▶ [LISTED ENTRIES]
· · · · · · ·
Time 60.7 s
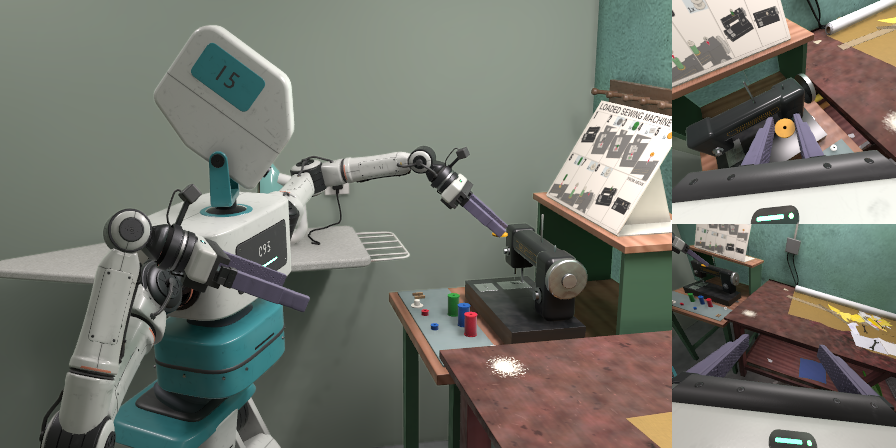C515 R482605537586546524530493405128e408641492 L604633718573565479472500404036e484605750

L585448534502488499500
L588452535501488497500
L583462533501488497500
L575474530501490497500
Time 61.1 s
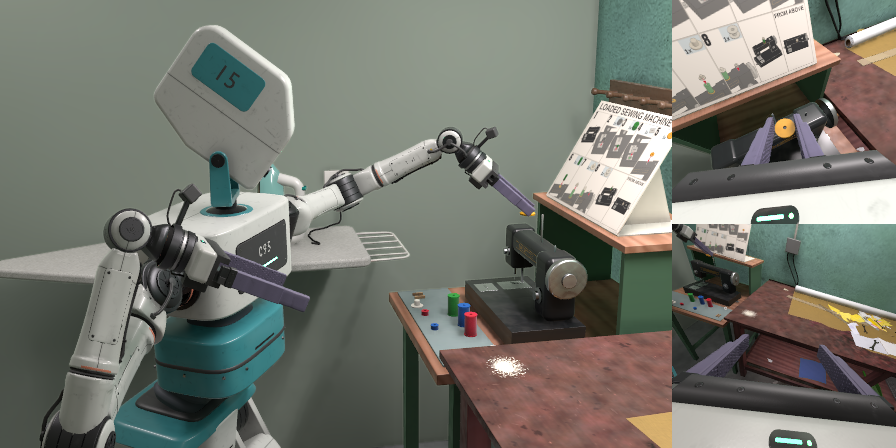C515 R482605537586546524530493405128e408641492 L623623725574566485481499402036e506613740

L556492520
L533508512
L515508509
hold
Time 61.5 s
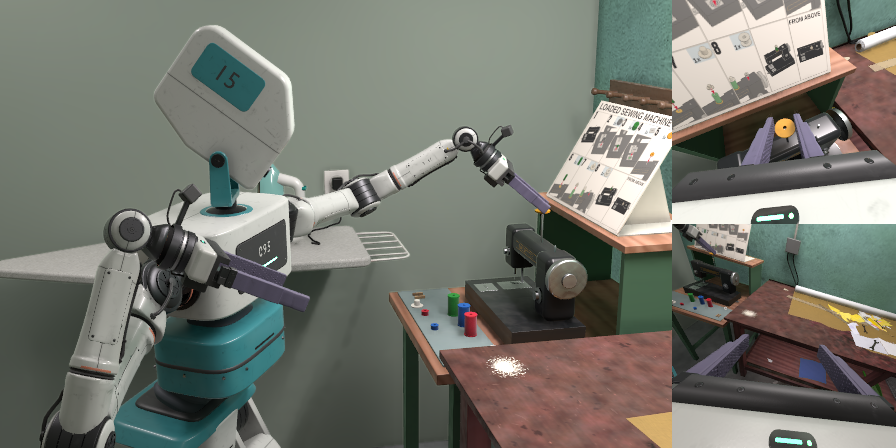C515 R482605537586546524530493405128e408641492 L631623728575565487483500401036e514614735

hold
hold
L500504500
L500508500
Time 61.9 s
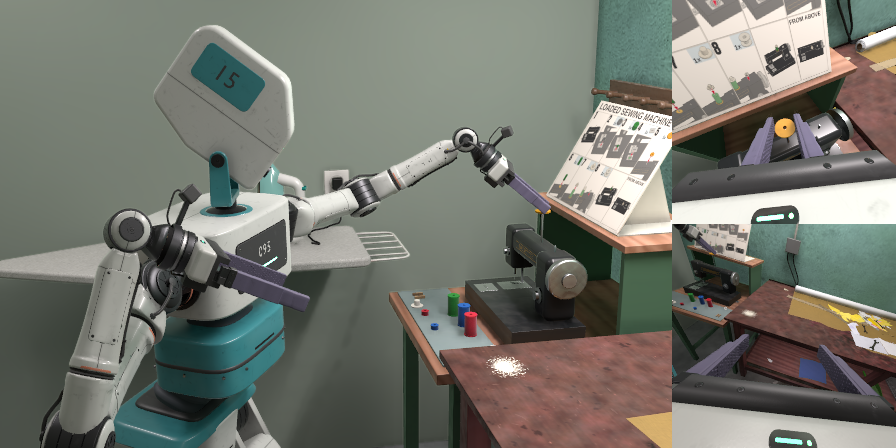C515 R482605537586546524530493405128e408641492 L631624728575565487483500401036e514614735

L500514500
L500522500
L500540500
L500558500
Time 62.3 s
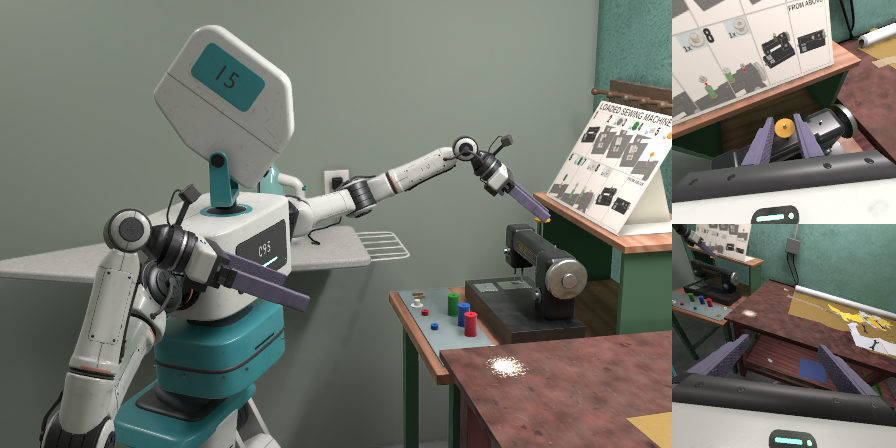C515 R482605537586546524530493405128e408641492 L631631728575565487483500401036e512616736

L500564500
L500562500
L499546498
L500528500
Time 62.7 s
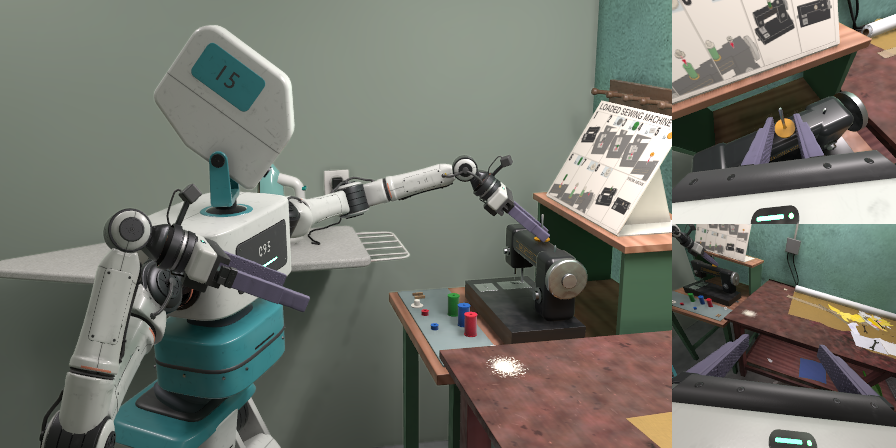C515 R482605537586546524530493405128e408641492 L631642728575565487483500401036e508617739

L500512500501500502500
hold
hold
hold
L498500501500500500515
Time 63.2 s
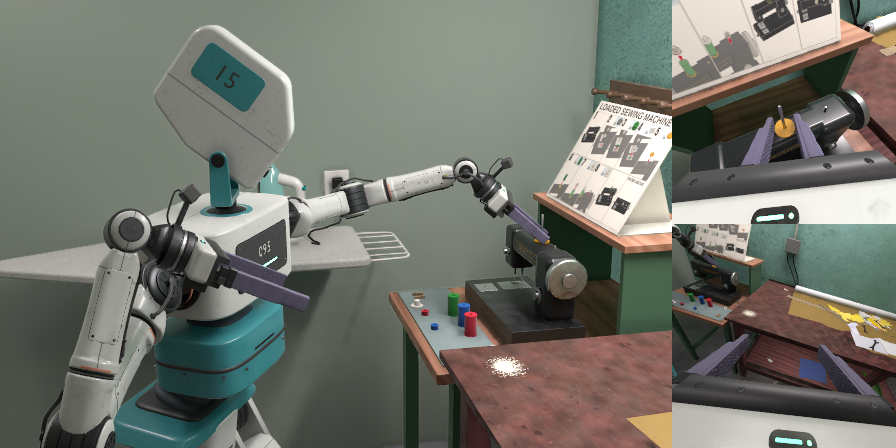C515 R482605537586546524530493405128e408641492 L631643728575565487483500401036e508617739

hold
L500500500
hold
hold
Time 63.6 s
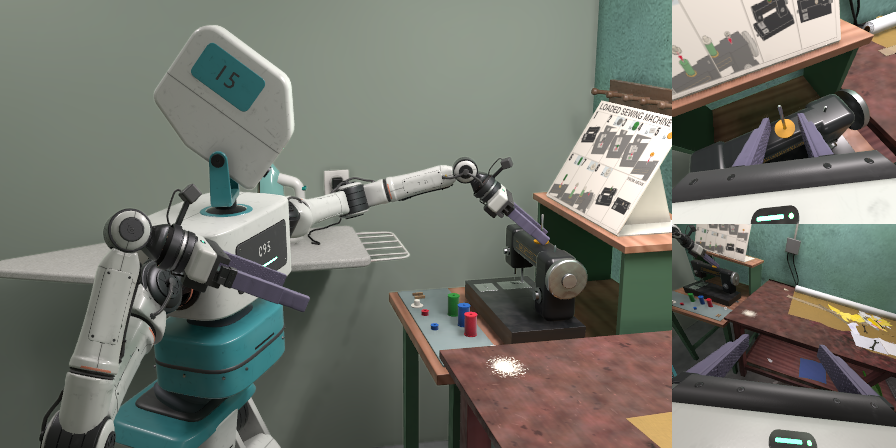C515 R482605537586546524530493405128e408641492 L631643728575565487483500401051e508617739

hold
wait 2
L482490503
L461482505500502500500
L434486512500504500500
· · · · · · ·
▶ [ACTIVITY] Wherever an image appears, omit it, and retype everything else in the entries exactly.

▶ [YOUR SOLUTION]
Time 60.7 s
C515 R482605537586546524530493405128e408641492 L604633718573565479472500404036e484605750

L585448534502488499500
L588452535501488497500
L583462533501488497500
L575474530501490497500
Time 61.1 s
C515 R482605537586546524530493405128e408641492 L623623725574566485481499402036e506613740

L556492520
L533508512
L515508509
hold
Time 61.5 s
C515 R482605537586546524530493405128e408641492 L631623728575565487483500401036e514614735

hold
hold
L500504500
L500508500
Time 61.9 s
C515 R482605537586546524530493405128e408641492 L631624728575565487483500401036e514614735

L500514500
L500522500
L500540500
L500558500
Time 62.3 s
C515 R482605537586546524530493405128e408641492 L631631728575565487483500401036e512616736

L500564500
L500562500
L499546498
L500528500
Time 62.7 s
C515 R482605537586546524530493405128e408641492 L631642728575565487483500401036e508617739

L500512500501500502500
hold
hold
hold
L498500501500500500515
Time 63.2 s
C515 R482605537586546524530493405128e408641492 L631643728575565487483500401036e508617739

hold
L500500500
hold
hold
Time 63.6 s
C515 R482605537586546524530493405128e408641492 L631643728575565487483500401051e508617739

hold
wait 2
L482490503
L461482505500502500500
L434486512500504500500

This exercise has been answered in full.